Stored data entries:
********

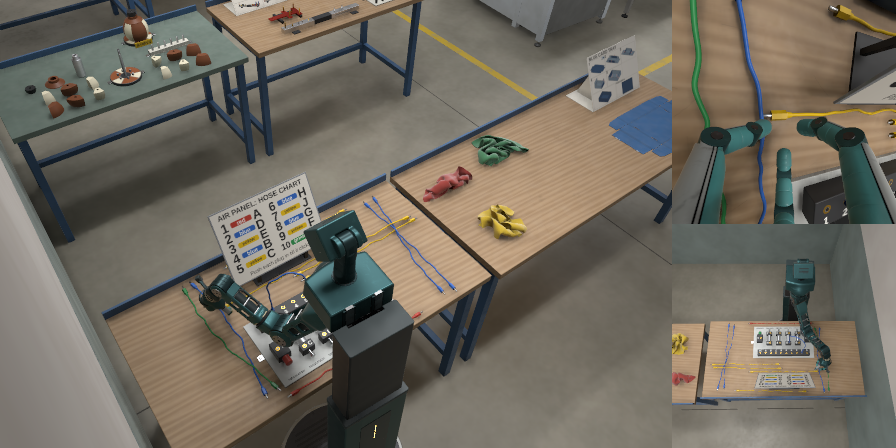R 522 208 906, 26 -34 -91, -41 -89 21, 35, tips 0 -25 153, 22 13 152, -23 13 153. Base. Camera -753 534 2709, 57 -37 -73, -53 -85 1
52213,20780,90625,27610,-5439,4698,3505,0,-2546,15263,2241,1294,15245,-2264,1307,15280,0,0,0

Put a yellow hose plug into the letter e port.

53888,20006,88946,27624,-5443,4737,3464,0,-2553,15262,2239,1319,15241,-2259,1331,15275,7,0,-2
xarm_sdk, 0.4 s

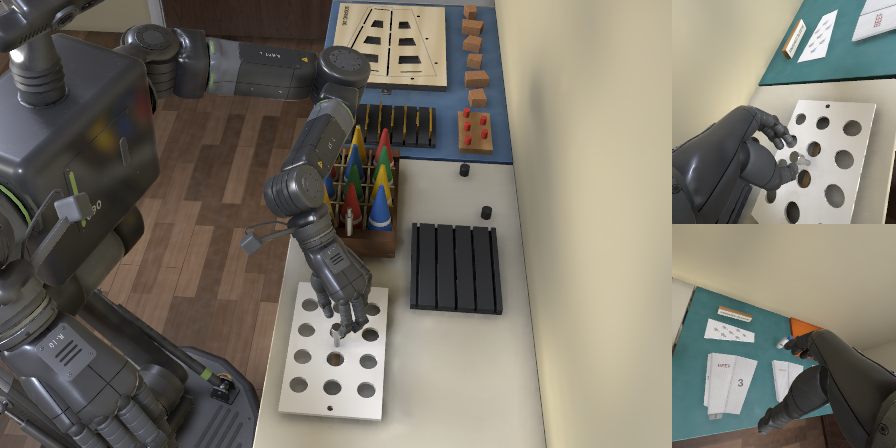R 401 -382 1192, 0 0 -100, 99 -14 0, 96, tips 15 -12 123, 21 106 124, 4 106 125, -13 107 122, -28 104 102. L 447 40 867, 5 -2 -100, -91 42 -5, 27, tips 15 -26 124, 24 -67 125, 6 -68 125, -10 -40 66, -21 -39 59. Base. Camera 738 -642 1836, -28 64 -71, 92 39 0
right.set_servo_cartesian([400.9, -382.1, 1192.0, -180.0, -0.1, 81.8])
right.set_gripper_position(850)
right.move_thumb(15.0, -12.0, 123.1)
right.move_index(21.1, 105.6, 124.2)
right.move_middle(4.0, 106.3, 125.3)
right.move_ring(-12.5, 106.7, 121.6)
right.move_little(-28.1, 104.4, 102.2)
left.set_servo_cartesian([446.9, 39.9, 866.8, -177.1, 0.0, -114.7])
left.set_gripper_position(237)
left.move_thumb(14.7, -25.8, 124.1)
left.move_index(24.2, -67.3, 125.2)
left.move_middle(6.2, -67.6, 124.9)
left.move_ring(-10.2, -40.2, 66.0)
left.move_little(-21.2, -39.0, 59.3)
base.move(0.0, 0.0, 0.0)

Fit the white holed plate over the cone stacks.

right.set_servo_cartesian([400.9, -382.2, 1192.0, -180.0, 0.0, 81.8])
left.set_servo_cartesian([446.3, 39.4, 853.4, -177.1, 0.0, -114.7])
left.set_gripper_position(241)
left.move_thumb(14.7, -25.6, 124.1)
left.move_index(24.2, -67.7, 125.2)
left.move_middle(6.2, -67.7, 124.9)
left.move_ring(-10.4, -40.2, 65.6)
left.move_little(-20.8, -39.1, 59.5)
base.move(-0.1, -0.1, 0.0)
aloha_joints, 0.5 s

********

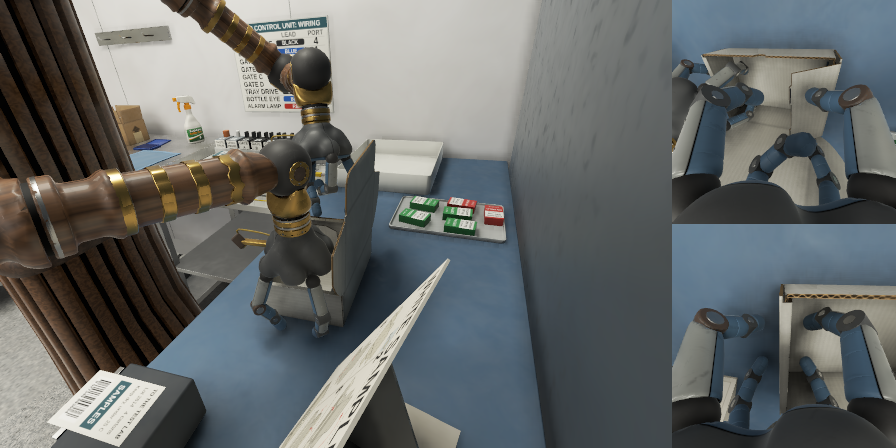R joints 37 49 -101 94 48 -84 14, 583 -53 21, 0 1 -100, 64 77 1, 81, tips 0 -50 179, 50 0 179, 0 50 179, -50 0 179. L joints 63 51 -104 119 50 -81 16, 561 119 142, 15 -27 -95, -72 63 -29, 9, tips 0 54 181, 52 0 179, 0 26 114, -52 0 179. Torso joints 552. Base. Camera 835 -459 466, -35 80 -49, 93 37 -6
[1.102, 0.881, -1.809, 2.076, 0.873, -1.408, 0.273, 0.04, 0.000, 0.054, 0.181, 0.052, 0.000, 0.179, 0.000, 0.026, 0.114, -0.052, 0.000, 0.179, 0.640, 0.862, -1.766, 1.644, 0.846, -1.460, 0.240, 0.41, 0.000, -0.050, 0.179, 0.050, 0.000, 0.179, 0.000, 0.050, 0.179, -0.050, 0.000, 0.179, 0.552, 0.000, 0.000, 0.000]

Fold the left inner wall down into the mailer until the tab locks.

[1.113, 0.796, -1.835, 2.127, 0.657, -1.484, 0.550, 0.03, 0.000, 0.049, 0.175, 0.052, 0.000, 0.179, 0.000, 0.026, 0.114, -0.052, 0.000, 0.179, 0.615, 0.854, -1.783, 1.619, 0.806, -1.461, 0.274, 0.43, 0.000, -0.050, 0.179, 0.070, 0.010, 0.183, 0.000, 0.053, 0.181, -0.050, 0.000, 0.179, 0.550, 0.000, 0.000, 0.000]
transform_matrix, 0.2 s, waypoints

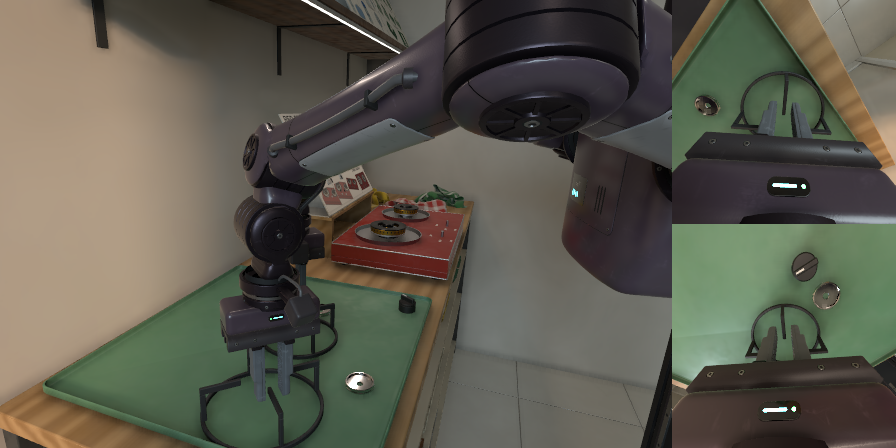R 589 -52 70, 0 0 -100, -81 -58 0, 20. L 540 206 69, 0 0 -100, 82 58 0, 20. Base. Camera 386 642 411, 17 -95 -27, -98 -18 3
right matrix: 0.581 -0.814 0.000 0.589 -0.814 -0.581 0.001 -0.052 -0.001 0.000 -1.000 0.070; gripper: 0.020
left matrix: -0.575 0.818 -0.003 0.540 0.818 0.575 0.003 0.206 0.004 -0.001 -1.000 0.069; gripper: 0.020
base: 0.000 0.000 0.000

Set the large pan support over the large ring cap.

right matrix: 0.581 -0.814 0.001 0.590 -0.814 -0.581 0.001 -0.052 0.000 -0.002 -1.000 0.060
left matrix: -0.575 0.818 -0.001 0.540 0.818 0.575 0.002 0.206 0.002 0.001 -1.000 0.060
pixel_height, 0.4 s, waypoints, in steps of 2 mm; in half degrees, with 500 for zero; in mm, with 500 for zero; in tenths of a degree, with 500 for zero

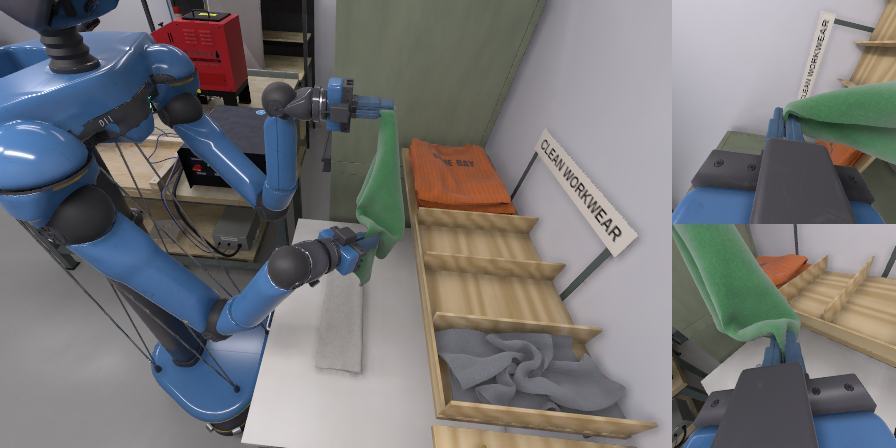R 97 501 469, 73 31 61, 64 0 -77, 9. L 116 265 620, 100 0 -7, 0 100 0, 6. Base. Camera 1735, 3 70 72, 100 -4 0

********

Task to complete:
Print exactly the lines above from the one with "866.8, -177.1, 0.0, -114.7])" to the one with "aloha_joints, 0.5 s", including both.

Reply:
left.set_servo_cartesian([446.9, 39.9, 866.8, -177.1, 0.0, -114.7])
left.set_gripper_position(237)
left.move_thumb(14.7, -25.8, 124.1)
left.move_index(24.2, -67.3, 125.2)
left.move_middle(6.2, -67.6, 124.9)
left.move_ring(-10.2, -40.2, 66.0)
left.move_little(-21.2, -39.0, 59.3)
base.move(0.0, 0.0, 0.0)

Fit the white holed plate over the cone stacks.

right.set_servo_cartesian([400.9, -382.2, 1192.0, -180.0, 0.0, 81.8])
left.set_servo_cartesian([446.3, 39.4, 853.4, -177.1, 0.0, -114.7])
left.set_gripper_position(241)
left.move_thumb(14.7, -25.6, 124.1)
left.move_index(24.2, -67.7, 125.2)
left.move_middle(6.2, -67.7, 124.9)
left.move_ring(-10.4, -40.2, 65.6)
left.move_little(-20.8, -39.1, 59.5)
base.move(-0.1, -0.1, 0.0)
aloha_joints, 0.5 s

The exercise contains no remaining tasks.